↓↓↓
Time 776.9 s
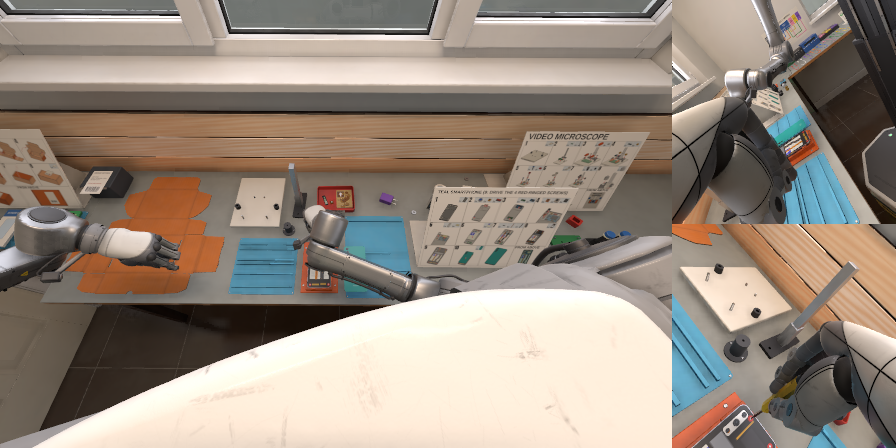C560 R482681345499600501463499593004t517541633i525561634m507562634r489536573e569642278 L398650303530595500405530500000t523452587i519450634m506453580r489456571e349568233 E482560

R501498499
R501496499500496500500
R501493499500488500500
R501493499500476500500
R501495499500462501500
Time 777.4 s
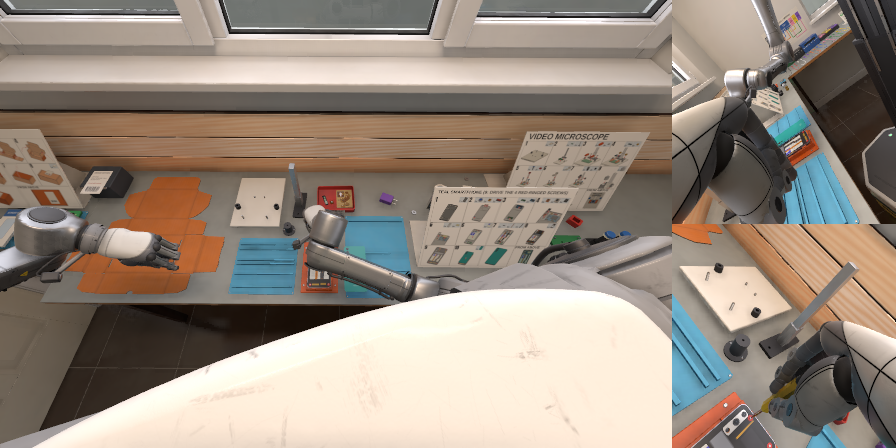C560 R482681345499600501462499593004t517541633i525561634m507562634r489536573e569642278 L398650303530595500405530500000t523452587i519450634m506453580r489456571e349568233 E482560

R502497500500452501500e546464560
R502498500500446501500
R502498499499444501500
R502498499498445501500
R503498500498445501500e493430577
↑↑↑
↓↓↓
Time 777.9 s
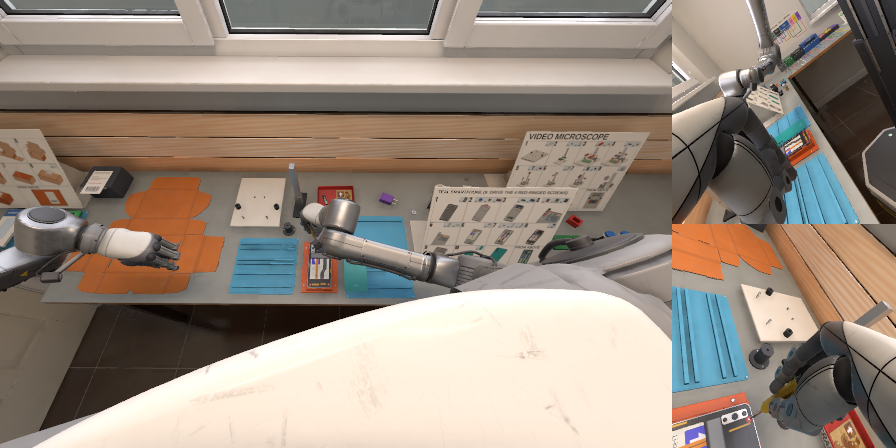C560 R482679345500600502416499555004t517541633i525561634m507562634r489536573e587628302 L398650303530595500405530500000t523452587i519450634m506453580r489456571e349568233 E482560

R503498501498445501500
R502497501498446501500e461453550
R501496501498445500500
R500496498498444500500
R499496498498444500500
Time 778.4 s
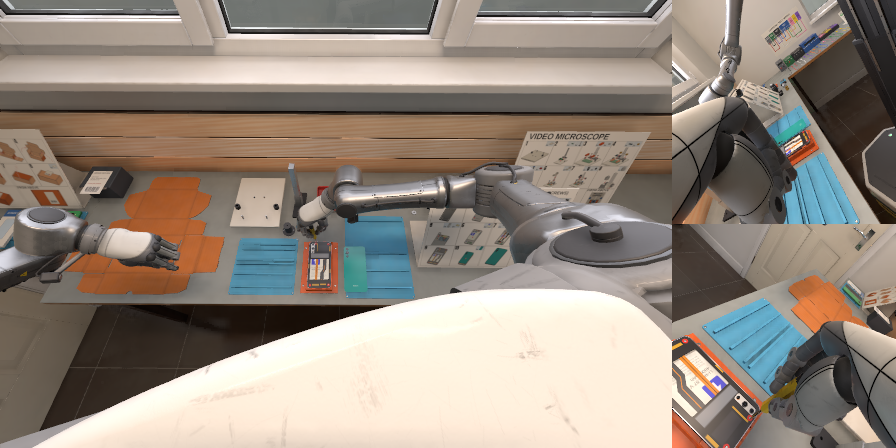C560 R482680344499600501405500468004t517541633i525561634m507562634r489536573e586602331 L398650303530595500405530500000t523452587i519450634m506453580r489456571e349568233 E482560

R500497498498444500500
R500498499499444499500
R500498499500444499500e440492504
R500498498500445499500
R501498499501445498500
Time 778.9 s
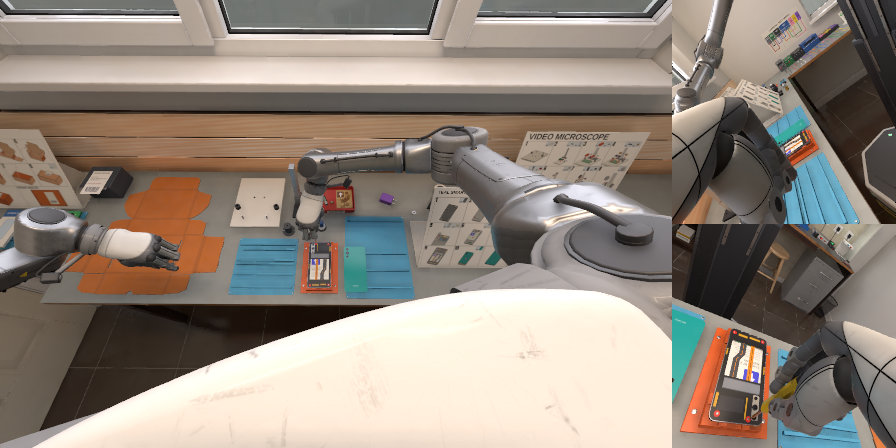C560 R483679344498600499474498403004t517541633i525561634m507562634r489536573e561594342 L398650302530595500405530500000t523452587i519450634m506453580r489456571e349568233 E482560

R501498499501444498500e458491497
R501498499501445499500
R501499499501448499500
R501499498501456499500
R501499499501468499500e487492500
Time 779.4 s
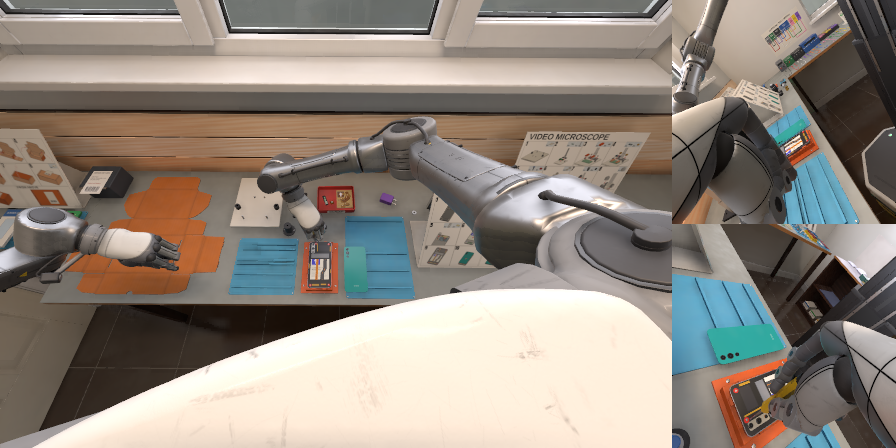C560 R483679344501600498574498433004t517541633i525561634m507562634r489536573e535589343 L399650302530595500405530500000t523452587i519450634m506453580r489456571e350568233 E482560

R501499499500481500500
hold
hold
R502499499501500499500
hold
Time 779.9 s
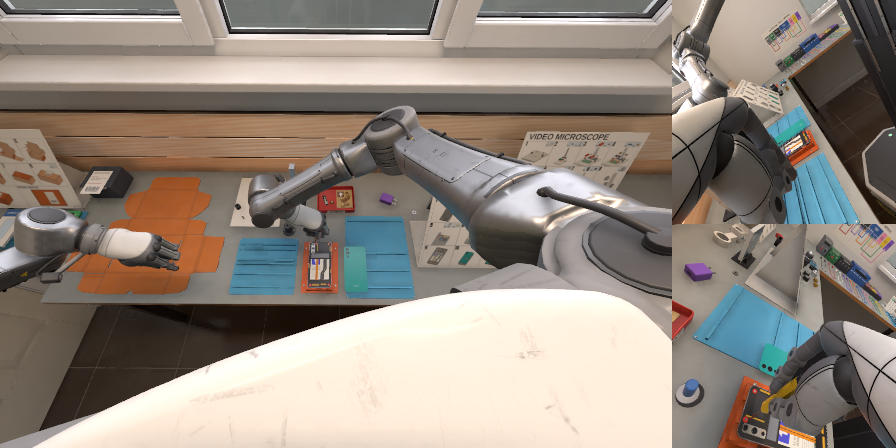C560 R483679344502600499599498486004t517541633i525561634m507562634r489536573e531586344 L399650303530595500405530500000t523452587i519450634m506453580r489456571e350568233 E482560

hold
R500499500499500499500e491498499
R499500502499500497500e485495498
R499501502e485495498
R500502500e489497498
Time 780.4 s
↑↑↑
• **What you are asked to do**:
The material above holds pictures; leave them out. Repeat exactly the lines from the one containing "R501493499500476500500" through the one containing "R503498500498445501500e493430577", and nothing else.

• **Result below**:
R501493499500476500500
R501495499500462501500
Time 777.4 s
C560 R482681345499600501462499593004t517541633i525561634m507562634r489536573e569642278 L398650303530595500405530500000t523452587i519450634m506453580r489456571e349568233 E482560

R502497500500452501500e546464560
R502498500500446501500
R502498499499444501500
R502498499498445501500
R503498500498445501500e493430577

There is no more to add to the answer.